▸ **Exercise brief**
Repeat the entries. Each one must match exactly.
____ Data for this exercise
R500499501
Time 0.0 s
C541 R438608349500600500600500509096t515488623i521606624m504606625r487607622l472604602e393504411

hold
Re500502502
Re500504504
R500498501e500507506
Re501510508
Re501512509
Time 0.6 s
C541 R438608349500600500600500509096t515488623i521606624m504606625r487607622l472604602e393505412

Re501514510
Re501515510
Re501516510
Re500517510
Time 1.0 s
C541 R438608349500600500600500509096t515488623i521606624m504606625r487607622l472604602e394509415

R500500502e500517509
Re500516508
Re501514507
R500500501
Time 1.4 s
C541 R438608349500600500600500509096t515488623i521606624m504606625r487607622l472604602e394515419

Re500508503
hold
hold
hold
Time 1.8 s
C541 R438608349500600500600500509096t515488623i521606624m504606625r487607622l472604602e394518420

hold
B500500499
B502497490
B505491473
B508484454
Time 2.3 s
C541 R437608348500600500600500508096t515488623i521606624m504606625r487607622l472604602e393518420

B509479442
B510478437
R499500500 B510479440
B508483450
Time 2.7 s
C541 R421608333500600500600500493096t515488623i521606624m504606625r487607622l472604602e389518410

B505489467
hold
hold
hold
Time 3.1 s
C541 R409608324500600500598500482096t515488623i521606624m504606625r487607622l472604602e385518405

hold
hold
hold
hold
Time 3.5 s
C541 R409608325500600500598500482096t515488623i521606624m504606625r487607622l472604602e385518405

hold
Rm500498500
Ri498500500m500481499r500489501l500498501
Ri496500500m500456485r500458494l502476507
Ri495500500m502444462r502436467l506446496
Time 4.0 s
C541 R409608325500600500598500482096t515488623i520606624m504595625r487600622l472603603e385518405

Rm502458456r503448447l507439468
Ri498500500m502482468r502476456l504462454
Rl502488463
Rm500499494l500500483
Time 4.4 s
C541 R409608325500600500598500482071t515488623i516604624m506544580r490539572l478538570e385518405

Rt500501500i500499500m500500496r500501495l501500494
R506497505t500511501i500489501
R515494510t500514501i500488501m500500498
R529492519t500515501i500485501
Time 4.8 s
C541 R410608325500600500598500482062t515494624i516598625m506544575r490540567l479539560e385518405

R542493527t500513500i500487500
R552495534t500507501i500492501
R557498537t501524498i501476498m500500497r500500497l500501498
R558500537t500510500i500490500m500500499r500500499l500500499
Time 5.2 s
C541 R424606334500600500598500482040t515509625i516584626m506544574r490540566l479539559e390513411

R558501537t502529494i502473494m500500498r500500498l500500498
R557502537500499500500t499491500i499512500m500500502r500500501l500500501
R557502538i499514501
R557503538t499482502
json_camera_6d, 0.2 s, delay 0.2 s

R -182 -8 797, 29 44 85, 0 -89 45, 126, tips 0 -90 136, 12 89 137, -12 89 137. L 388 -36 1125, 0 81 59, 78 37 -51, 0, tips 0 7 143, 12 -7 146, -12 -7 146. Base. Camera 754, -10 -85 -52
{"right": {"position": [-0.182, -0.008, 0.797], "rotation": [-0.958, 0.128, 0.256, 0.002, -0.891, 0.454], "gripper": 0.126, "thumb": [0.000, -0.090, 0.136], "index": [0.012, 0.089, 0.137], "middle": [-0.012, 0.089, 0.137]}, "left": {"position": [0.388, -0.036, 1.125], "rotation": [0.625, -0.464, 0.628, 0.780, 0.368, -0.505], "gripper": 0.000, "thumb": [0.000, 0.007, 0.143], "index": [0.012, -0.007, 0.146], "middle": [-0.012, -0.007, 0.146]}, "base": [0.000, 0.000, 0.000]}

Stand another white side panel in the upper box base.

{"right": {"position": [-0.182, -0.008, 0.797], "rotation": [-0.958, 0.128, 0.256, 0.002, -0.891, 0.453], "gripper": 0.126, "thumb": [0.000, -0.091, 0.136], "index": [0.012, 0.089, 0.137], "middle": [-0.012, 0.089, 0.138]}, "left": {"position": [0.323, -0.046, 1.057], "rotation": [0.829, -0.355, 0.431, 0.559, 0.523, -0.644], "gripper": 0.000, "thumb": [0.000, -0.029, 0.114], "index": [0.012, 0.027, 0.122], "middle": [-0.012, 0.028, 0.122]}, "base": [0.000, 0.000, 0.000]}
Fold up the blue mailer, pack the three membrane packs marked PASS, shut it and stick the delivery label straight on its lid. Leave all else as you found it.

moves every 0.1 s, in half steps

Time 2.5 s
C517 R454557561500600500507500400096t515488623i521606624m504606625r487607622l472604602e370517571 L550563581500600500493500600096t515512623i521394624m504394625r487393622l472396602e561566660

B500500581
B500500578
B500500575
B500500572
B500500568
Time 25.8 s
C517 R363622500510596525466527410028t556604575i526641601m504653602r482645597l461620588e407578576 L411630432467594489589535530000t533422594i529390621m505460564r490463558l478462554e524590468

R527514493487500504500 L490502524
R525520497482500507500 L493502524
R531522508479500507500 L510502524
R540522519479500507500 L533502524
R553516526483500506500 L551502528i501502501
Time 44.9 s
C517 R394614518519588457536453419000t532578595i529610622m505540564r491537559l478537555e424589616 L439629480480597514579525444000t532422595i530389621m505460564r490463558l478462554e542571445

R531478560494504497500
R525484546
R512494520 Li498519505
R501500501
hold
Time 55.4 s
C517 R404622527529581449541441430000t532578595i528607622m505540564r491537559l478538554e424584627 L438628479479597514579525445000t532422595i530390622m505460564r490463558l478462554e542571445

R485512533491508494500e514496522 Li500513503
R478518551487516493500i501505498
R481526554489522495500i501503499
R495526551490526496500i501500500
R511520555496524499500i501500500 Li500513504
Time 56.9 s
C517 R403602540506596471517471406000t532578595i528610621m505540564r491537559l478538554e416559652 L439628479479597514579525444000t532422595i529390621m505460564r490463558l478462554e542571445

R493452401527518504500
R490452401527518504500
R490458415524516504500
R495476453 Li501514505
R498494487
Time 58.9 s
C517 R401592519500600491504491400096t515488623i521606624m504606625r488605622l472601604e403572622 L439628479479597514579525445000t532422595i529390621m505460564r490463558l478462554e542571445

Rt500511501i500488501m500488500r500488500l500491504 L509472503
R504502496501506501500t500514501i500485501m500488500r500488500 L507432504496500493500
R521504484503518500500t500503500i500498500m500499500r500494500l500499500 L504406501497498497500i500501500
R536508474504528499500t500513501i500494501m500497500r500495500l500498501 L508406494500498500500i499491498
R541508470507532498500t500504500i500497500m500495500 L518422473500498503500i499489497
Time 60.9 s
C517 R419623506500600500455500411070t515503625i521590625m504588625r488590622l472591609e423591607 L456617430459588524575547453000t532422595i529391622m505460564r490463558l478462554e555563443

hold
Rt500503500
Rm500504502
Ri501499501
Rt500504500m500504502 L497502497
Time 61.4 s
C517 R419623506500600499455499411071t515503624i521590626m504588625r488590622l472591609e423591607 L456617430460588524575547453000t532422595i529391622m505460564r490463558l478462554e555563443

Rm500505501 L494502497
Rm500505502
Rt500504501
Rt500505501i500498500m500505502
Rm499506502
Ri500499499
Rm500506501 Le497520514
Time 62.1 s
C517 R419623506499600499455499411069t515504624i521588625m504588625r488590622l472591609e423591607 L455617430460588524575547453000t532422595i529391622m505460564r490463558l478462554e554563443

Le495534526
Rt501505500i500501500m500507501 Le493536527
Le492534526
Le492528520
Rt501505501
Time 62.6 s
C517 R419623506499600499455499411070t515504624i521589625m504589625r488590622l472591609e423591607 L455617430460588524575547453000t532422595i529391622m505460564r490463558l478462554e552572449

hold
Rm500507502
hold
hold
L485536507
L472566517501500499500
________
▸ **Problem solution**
R500499501
Time 0.0 s
C541 R438608349500600500600500509096t515488623i521606624m504606625r487607622l472604602e393504411

hold
Re500502502
Re500504504
R500498501e500507506
Re501510508
Re501512509
Time 0.6 s
C541 R438608349500600500600500509096t515488623i521606624m504606625r487607622l472604602e393505412

Re501514510
Re501515510
Re501516510
Re500517510
Time 1.0 s
C541 R438608349500600500600500509096t515488623i521606624m504606625r487607622l472604602e394509415

R500500502e500517509
Re500516508
Re501514507
R500500501
Time 1.4 s
C541 R438608349500600500600500509096t515488623i521606624m504606625r487607622l472604602e394515419

Re500508503
hold
hold
hold
Time 1.8 s
C541 R438608349500600500600500509096t515488623i521606624m504606625r487607622l472604602e394518420

hold
B500500499
B502497490
B505491473
B508484454
Time 2.3 s
C541 R437608348500600500600500508096t515488623i521606624m504606625r487607622l472604602e393518420

B509479442
B510478437
R499500500 B510479440
B508483450
Time 2.7 s
C541 R421608333500600500600500493096t515488623i521606624m504606625r487607622l472604602e389518410

B505489467
hold
hold
hold
Time 3.1 s
C541 R409608324500600500598500482096t515488623i521606624m504606625r487607622l472604602e385518405

hold
hold
hold
hold
Time 3.5 s
C541 R409608325500600500598500482096t515488623i521606624m504606625r487607622l472604602e385518405

hold
Rm500498500
Ri498500500m500481499r500489501l500498501
Ri496500500m500456485r500458494l502476507
Ri495500500m502444462r502436467l506446496
Time 4.0 s
C541 R409608325500600500598500482096t515488623i520606624m504595625r487600622l472603603e385518405

Rm502458456r503448447l507439468
Ri498500500m502482468r502476456l504462454
Rl502488463
Rm500499494l500500483
Time 4.4 s
C541 R409608325500600500598500482071t515488623i516604624m506544580r490539572l478538570e385518405

Rt500501500i500499500m500500496r500501495l501500494
R506497505t500511501i500489501
R515494510t500514501i500488501m500500498
R529492519t500515501i500485501
Time 4.8 s
C541 R410608325500600500598500482062t515494624i516598625m506544575r490540567l479539560e385518405

R542493527t500513500i500487500
R552495534t500507501i500492501
R557498537t501524498i501476498m500500497r500500497l500501498
R558500537t500510500i500490500m500500499r500500499l500500499
Time 5.2 s
C541 R424606334500600500598500482040t515509625i516584626m506544574r490540566l479539559e390513411

R558501537t502529494i502473494m500500498r500500498l500500498
R557502537500499500500t499491500i499512500m500500502r500500501l500500501
R557502538i499514501
R557503538t499482502
json_camera_6d, 0.2 s, delay 0.2 s

R -182 -8 797, 29 44 85, 0 -89 45, 126, tips 0 -90 136, 12 89 137, -12 89 137. L 388 -36 1125, 0 81 59, 78 37 -51, 0, tips 0 7 143, 12 -7 146, -12 -7 146. Base. Camera 754, -10 -85 -52
{"right": {"position": [-0.182, -0.008, 0.797], "rotation": [-0.958, 0.128, 0.256, 0.002, -0.891, 0.454], "gripper": 0.126, "thumb": [0.000, -0.090, 0.136], "index": [0.012, 0.089, 0.137], "middle": [-0.012, 0.089, 0.137]}, "left": {"position": [0.388, -0.036, 1.125], "rotation": [0.625, -0.464, 0.628, 0.780, 0.368, -0.505], "gripper": 0.000, "thumb": [0.000, 0.007, 0.143], "index": [0.012, -0.007, 0.146], "middle": [-0.012, -0.007, 0.146]}, "base": [0.000, 0.000, 0.000]}

Stand another white side panel in the upper box base.

{"right": {"position": [-0.182, -0.008, 0.797], "rotation": [-0.958, 0.128, 0.256, 0.002, -0.891, 0.453], "gripper": 0.126, "thumb": [0.000, -0.091, 0.136], "index": [0.012, 0.089, 0.137], "middle": [-0.012, 0.089, 0.138]}, "left": {"position": [0.323, -0.046, 1.057], "rotation": [0.829, -0.355, 0.431, 0.559, 0.523, -0.644], "gripper": 0.000, "thumb": [0.000, -0.029, 0.114], "index": [0.012, 0.027, 0.122], "middle": [-0.012, 0.028, 0.122]}, "base": [0.000, 0.000, 0.000]}
Fold up the blue mailer, pack the three membrane packs marked PASS, shut it and stick the delivery label straight on its lid. Leave all else as you found it.

moves every 0.1 s, in half steps

Time 2.5 s
C517 R454557561500600500507500400096t515488623i521606624m504606625r487607622l472604602e370517571 L550563581500600500493500600096t515512623i521394624m504394625r487393622l472396602e561566660

B500500581
B500500578
B500500575
B500500572
B500500568
Time 25.8 s
C517 R363622500510596525466527410028t556604575i526641601m504653602r482645597l461620588e407578576 L411630432467594489589535530000t533422594i529390621m505460564r490463558l478462554e524590468

R527514493487500504500 L490502524
R525520497482500507500 L493502524
R531522508479500507500 L510502524
R540522519479500507500 L533502524
R553516526483500506500 L551502528i501502501
Time 44.9 s
C517 R394614518519588457536453419000t532578595i529610622m505540564r491537559l478537555e424589616 L439629480480597514579525444000t532422595i530389621m505460564r490463558l478462554e542571445

R531478560494504497500
R525484546
R512494520 Li498519505
R501500501
hold
Time 55.4 s
C517 R404622527529581449541441430000t532578595i528607622m505540564r491537559l478538554e424584627 L438628479479597514579525445000t532422595i530390622m505460564r490463558l478462554e542571445

R485512533491508494500e514496522 Li500513503
R478518551487516493500i501505498
R481526554489522495500i501503499
R495526551490526496500i501500500
R511520555496524499500i501500500 Li500513504
Time 56.9 s
C517 R403602540506596471517471406000t532578595i528610621m505540564r491537559l478538554e416559652 L439628479479597514579525444000t532422595i529390621m505460564r490463558l478462554e542571445

R493452401527518504500
R490452401527518504500
R490458415524516504500
R495476453 Li501514505
R498494487
Time 58.9 s
C517 R401592519500600491504491400096t515488623i521606624m504606625r488605622l472601604e403572622 L439628479479597514579525445000t532422595i529390621m505460564r490463558l478462554e542571445

Rt500511501i500488501m500488500r500488500l500491504 L509472503
R504502496501506501500t500514501i500485501m500488500r500488500 L507432504496500493500
R521504484503518500500t500503500i500498500m500499500r500494500l500499500 L504406501497498497500i500501500
R536508474504528499500t500513501i500494501m500497500r500495500l500498501 L508406494500498500500i499491498
R541508470507532498500t500504500i500497500m500495500 L518422473500498503500i499489497
Time 60.9 s
C517 R419623506500600500455500411070t515503625i521590625m504588625r488590622l472591609e423591607 L456617430459588524575547453000t532422595i529391622m505460564r490463558l478462554e555563443

hold
Rt500503500
Rm500504502
Ri501499501
Rt500504500m500504502 L497502497
Time 61.4 s
C517 R419623506500600499455499411071t515503624i521590626m504588625r488590622l472591609e423591607 L456617430460588524575547453000t532422595i529391622m505460564r490463558l478462554e555563443

Rm500505501 L494502497
Rm500505502
Rt500504501
Rt500505501i500498500m500505502
Rm499506502
Ri500499499
Rm500506501 Le497520514
Time 62.1 s
C517 R419623506499600499455499411069t515504624i521588625m504588625r488590622l472591609e423591607 L455617430460588524575547453000t532422595i529391622m505460564r490463558l478462554e554563443

Le495534526
Rt501505500i500501500m500507501 Le493536527
Le492534526
Le492528520
Rt501505501
Time 62.6 s
C517 R419623506499600499455499411070t515504624i521589625m504589625r488590622l472591609e423591607 L455617430460588524575547453000t532422595i529391622m505460564r490463558l478462554e552572449

hold
Rm500507502
hold
hold
L485536507
L472566517501500499500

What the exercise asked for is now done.